1. The 10-Layer System

pagantic organizes code into numbered directories under layers/. Each directory name starts with a two-digit prefix: 00_core, 01_inference, 02_orchestrate, and so on up to 10_observe.

The numbering is not decorative. It encodes a hard rule: higher-numbered layers may depend on lower-numbered layers, never the reverse. Layer 05 can import layer 00 and 01, but layer 01 cannot import layer 05. This prevents circular dependencies and keeps the dependency graph a DAG.

CI enforcement. These rules are checked automatically by go-arch-lint at CI time. A pull request that adds an import from a lower layer to a higher layer will fail the lint check before review.

Full Layer Table

LayerPackagePurpose
0coreShared domain types - Message, ToolCall, Schema, TokenUsage
1inferenceEngine interface for model inference
2orchestrateControl loops - AgentLoop, SpecializedLoop, PlanExecutor, RedundantLoop
3contextKnowledge retrieval - Retriever, ContextBuilder
4toolTool registry and execution
5constraintOutput enforcement - JSON validation, repair, schema, GBNF grammar
6rerankCandidate scoring and reranking
7validateGuardrails, rule validation, retry policy
8promptPrompt construction - SystemPrompt, InstructionSet, Template
9memoryState management - ConversationBuffer, SessionState, WorkingMemory
10observeTracing, metrics, event logging, cost tracking

Each layer is a standalone Go package with its own doc.go explaining domain concepts and design decisions. Reading those files is the recommended starting point before modifying any layer.

2. Dependency Flow

Adapters (cli, tui, api) | v orchestrate <-- Control hub: coordinates all middle layers | +-------+--------+----------+---------+----------+--------+ | | | | | | | v v v v v v v context tool constraint rerank validate prompt memory | | | | | | | +-------+--------+----------+---------+----------+--------+ | v inference <-- Engine abstraction (Infer + ModelInfo) | v kronk <-- SDK adapter (converts pagantic types to model.D) | v core <-- Shared types (Message, ToolCall, Schema, TokenUsage)

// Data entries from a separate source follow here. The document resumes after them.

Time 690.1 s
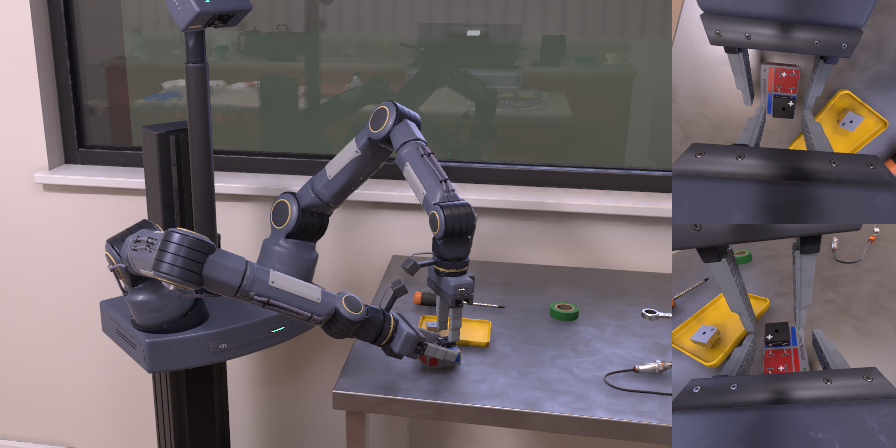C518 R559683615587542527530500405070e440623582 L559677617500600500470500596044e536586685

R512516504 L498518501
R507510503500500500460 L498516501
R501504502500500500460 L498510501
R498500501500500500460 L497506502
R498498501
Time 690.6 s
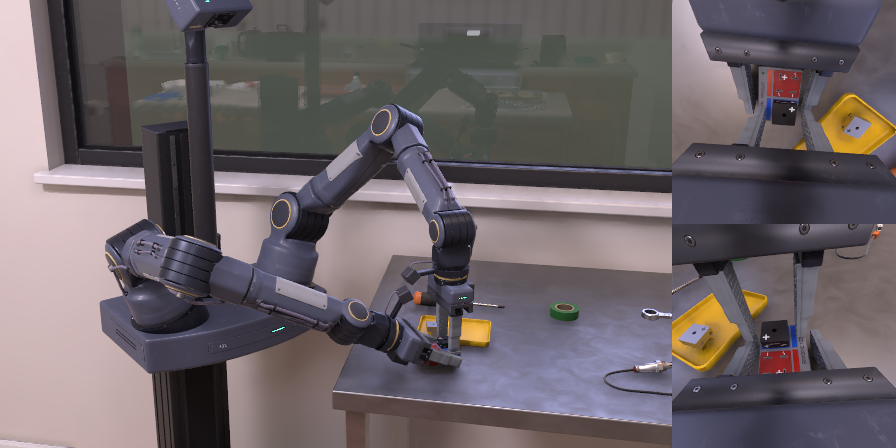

Key Insight: Flat Middle Layers

Layers 3 through 10 (context, tool, constraint, rerank, validate, prompt, memory, observe) form a flat band. They do not depend on each other. Each middle layer depends only on core (layer 0) and optionally on inference (layer 1).

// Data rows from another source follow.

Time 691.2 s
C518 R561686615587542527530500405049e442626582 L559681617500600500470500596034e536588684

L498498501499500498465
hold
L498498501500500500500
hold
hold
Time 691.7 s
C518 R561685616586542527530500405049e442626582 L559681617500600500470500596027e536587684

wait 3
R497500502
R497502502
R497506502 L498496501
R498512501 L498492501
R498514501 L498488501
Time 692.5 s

The orchestrate layer (layer 2) is the only layer that reaches across the band. It imports from tool, constraint, memory, and observe to coordinate their work. This makes orchestrate the "control hub" -- it knows about everything, but everything does not know about it.

Why this matters. You can change the reranking algorithm without touching context retrieval. You can swap the prompt template without affecting tool execution. Each middle layer evolves independently as long as it speaks the shared vocabulary defined in core.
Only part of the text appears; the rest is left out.